Excerpts from Jim Conrad's
Naturalist Newsletter

from the October 20, 2008 Newsletter written in Yokdzonot about half an hour by bus west of Pisté, Yucatán, México
elevation ~25m (~82 ft), N20.707°, W88.731°
FLYCATCHER GROAN

Walking the road to Mexil a birdy movement caught my eye, I focused on my quarry, and groaned. Groaned, because it was one of those small, mousy-gray, white wingbared, white eyeringed, tail-flicking, flycatchers of the genus EMPIDONAX, and the genus Empidonax is notorious for its many look-alike, hard-to-identify species. If they're not singing, sometimes in the field you just have to forget about getting a positive ID, and nowadays migratory birds in the Yucatán aren't singing. You can see my drably colored ambiguity below:

Least Flycatcher, EMPIDONAX MINIMUS

Actually, the Empidonax problem isn't as bad in the Yucatan as it is in much of Mexico. Howell's distribution maps in A Guide to The Birds of Mexico and Northern Central America indicate that among the Empidonax in the Yucatan only the Least Flycatcher overwinters, while the Yellow-bellied, Acadian and possibly the Alder and Willow Flycatchers pass through as they continue farther southward. Fourteen Empidonax species are listed for Mexico.

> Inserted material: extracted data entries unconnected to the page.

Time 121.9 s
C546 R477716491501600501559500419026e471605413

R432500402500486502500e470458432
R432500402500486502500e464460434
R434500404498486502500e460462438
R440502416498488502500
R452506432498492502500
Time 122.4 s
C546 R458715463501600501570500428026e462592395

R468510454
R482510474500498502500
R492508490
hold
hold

If I had to guess, I'd say that the bird in the picture is the Least Flycatcher, EMPIDONAX MINIMUS. Its eyering is especially bold, plus its throat isn't particularly white, and maybe it even has a wider- than-normal beak, all Least traits.

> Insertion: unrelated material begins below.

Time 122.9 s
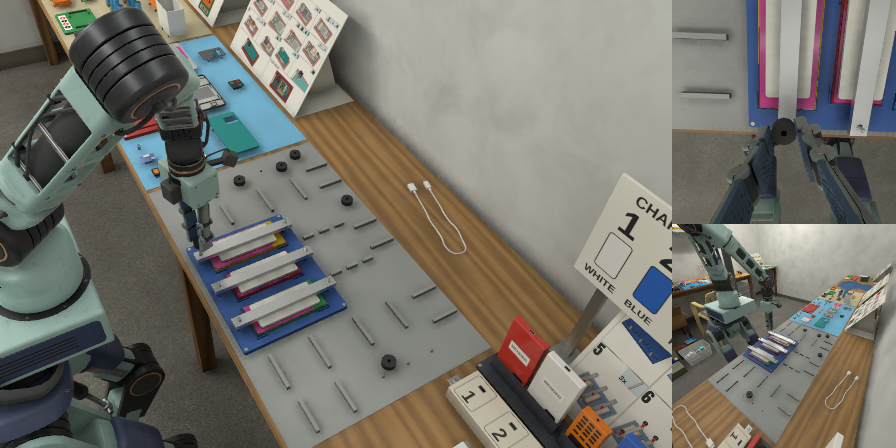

Howell writes that the Least "holds tail slightly below body plane; after tail flicks, tail wobbles slightly, unlike most Empidonax where tail usually stops after a discrete flick." You can see the "tail slightly below body plane" in the picture, plus that wobble after the tail flick is something to see! I'd never noticed that.

The most important evidence that it's a Least, however, is that only Leasts definitely overwinter here, and at this time of year the other species may be passing through but seldom would they be as common as the Leasts. None of these features enable me to ID the bird with certainty, however -- not until the song is heard.

During the North American summer Least Flycatchers occur over much of Canada and the northern US where they show up in scrub, along woods edges and orchards.